EGU General Assembly 2023
© Author(s) 2023. This work is distributed under
the Creative Commons Attribution 4.0 License.

Peeking Inside Hydrologists' Minds: Comparing Human Judgment and Quantitative Metrics of Hydrographs

Martin Gauch1,2, Frederik Kratzert2, Oren Gilon2, Hoshin Gupta3, Juliane Mai4, Grey Nearing2, Bryan Tolson4, Sepp Hochreiter1, and Daniel Klotz1
Martin Gauch et al.
  • 1LIT AI Lab & Institute for Machine Learning, Johannes Kepler University Linz, Linz, Austria
  • 2Google Research, Austria, Israel, USA
  • 3Department of Hydrology and Atmospheric Sciences, University of Arizona, Tucson, USA
  • 4Department of Civil and Environmental Engineering, University of Waterloo, Waterloo, Canada

Everyone wants their hydrologic models to be as good as possible. But how do we know if a model is accurate or not? In the spirit of rigorous and reproducible science, the answer should be: we calculate metrics. Yet, as humans, we sometimes follow a scheme of "I know a good model when I see it" and manually inspect hydrographs to assess their quality. This is certainly a valid method for sanity checks, but it is unclear whether these subjective visual ratings agree with metric-based rankings. Moreover, the consistency of such inspections is unclear, as different observers might come to different conclusions about the same hydrographs.

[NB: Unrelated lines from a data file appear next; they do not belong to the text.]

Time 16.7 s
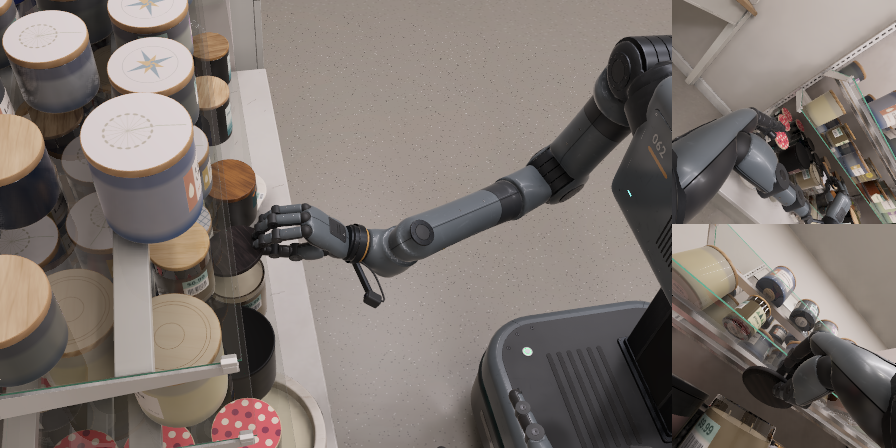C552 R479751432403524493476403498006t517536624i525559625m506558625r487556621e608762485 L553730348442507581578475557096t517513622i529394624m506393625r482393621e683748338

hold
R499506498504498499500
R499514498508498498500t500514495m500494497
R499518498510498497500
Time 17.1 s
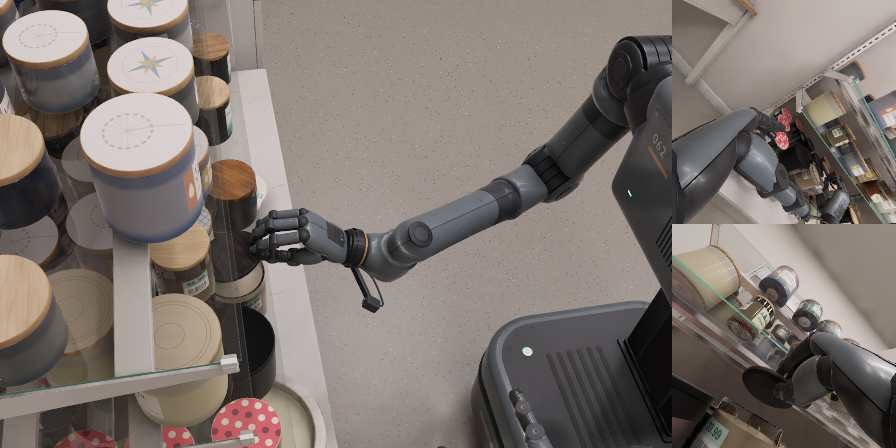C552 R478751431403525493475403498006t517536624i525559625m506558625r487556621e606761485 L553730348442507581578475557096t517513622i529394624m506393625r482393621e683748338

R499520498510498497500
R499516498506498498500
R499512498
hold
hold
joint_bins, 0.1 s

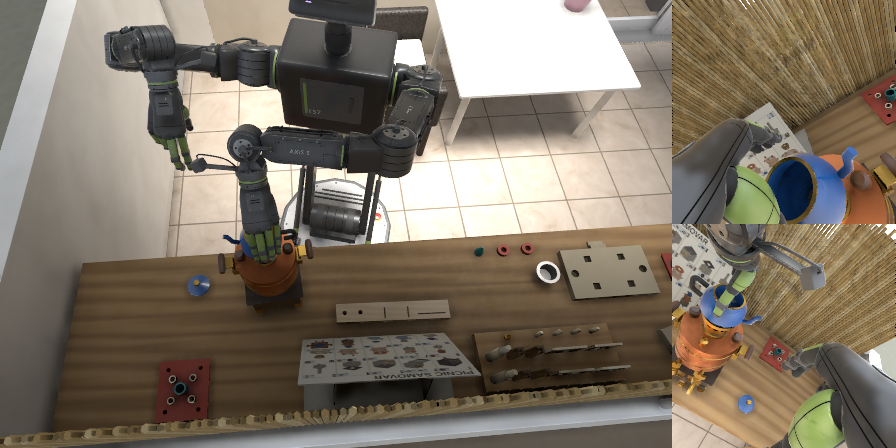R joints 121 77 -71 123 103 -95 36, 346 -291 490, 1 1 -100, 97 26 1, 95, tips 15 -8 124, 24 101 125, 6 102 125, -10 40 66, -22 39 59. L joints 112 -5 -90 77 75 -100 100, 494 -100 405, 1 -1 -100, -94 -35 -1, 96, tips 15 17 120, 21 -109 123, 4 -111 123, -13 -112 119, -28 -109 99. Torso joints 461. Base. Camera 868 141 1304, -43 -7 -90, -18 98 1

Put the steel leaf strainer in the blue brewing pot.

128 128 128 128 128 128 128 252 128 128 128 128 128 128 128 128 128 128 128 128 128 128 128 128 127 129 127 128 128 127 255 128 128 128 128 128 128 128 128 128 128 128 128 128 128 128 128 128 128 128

In this presentation, we report a large-scale study where we collected responses from 622 experts, who compared and judged more than 14,000 pairs of hydrographs from 13 different models. Our results show that overall, human ratings broadly agree with quantitative metrics in a clear preference for a Machine Learning model. At the level of individuals, however, there is a large amount of inconsistency between ratings from different participants. Still, in cases where experts agree, we can predict their most likely rating purely from qualitative metrics. This indicates that we can encode intersubjective human preferences with a small set of objective, quantitative metrics. To us, these results make a compelling case for the community to put more trust into existing metrics—for example, by conducting more rigorous benchmarking efforts.

How to cite: Gauch, M., Kratzert, F., Gilon, O., Gupta, H., Mai, J., Nearing, G., Tolson, B., Hochreiter, S., and Klotz, D.: Peeking Inside Hydrologists' Minds: Comparing Human Judgment and Quantitative Metrics of Hydrographs, EGU General Assembly 2023, Vienna, Austria, 24–28 Apr 2023, EGU23-12261,, 2023.